Cela n’empêche pas le jeune garçon de déplacer des montagnes. Alors que sa mère tire le diable par la queue et que les soucis s’amoncèlent à la maison, il apprend le français et le luxembourgeois en un temps record, boucle sa formation et ambitionne d’intégrer une 6e dans l’enseignement secondaire général. Contre l’avis des enseignants : «Ils me disaient que je n’étais pas capable de réussir, que je ferais mieux de m’orienter vers un DAP et d’aller travailler. Certains manquaient d’empathie, ils n’avaient aucune idée de ce que je vivais en dehors des cours», déplore-t-il.

À cette période, Gabriel apprend le décès de son père. Une épreuve, même s’il n’a eu que peu de contacts avec lui toutes ces années. En parallèle, dans son quartier, le jeune garçon subit quotidiennement le climat de violence, le trafic de drogue, la misère sociale. Quand il rentre du lycée, il enjambe les toxicomanes entassés dans son hall d’entrée. «Avant, je n’avais jamais vu personne avec une seringue dans le bras. Une fois, ils sont même rentrés dans notre bâtiment», décrit-il, encore terrifié. La nuit, il est réveillé par les cris des dealers et les descentes de police.

Menacé d’exclusion, il veut tout laisser tomber

Accepté à sa demande en 6eG au lycée des Arts et métiers – il veut progresser en luxembourgeois – ses efforts ne suffisent pas à compenser le retard accumulé : Gabriel choisit de redoubler pour se donner encore une chance. «J’aurais pu me décourager, mais je n’ai pas lâché et j’ai finalement réussi. Je tenais à poursuivre ensuite en DT administration et commerce.»

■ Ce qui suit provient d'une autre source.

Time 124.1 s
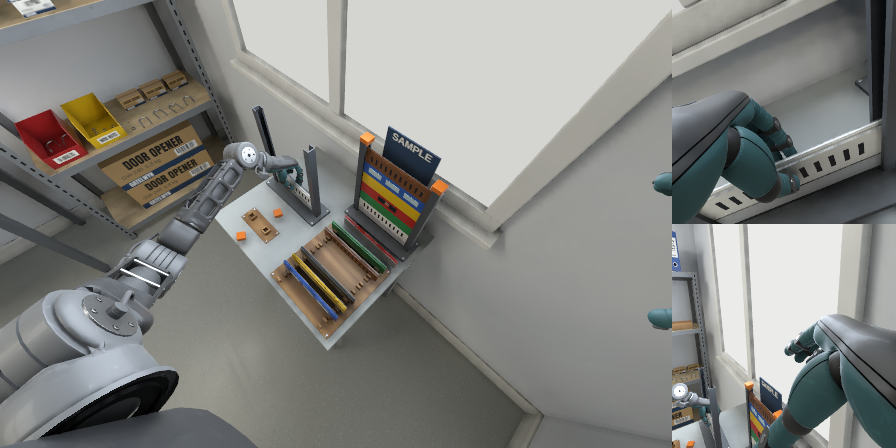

Les mois passent, le rapprochant de son objectif. Mais à quatre semaines de la fin des cours, tout bascule. Un après-midi, à la bibliothèque, Gabriel a la mauvaise idée d’occuper ses mains qui ont la bougeotte avec le cutter qui lui sert habituellement de taille-crayon. Un surveillant lui tombe dessus : l’outil est considéré comme une arme blanche, Gabriel est suspendu. La direction lui pose alors un ultimatum : le DAP ou l’exclusion. «Je crois qu’ils en avaient juste marre de moi. Je m’étais donné tant de mal pour éviter le DAP, et voilà que tout s’écroulait», explique-t-il. «C’était le chaos, j’étais épuisé mentalement et physiquement.»

À bout de forces, démuni face à l’institution, il pense tout laisser tomber. Comme ces gamins de la classe d’accueil qu’il a parfois recroisés et qui ont mal tourné. «J’aurais pu sombrer à ce moment-là», soupire-t-il. En dernier recours, il fait appel au médiateur scolaire et obtient un entretien avec le directeur du lycée technique du Centre. «Je lui ai dit que je voulais valider ma 5e, que j’étais déterminé à aller jusqu’au DT.» Le chef d’établissement lui ouvre grand ses portes : Gabriel peut à nouveau respirer et s’inscrit en 4e quelques jours plus tard.

Alors, ce matin, en préparant ses affaires dans la petite chambre du nouvel appartement où il vit avec sa mère, son sourire ne l’a pas quitté. Gabriel sait que ce ne sera pas facile, mais réalise aussi tout le chemin déjà parcouru. «Oui, je suis fier. Quand tu n’es pas né ici, c’est beaucoup plus difficile. Les profs ne semblent pas en tenir compte. Certains m’ont soutenu, d’autres, enfoncé. Au fil de mon parcours, j’ai beaucoup appris», note-t-il.

«Aujourd’hui, je pense différemment. Peu importe les propos négatifs ou les déceptions, je me concentre sur ce qui est important et je me sens prêt à construire ma vie.» Une fois son diplôme en poche, Gabriel ne sait pas s’il restera au Luxembourg, ou s’il retournera au Brésil, comme sa sœur, devenue avocate. Il verra le moment venu. Pour l’heure, il a hâte de démarrer les cours : «Cette rentrée, je la vois comme une nouvelle bataille à mener, et la guerre je vais la gagner.»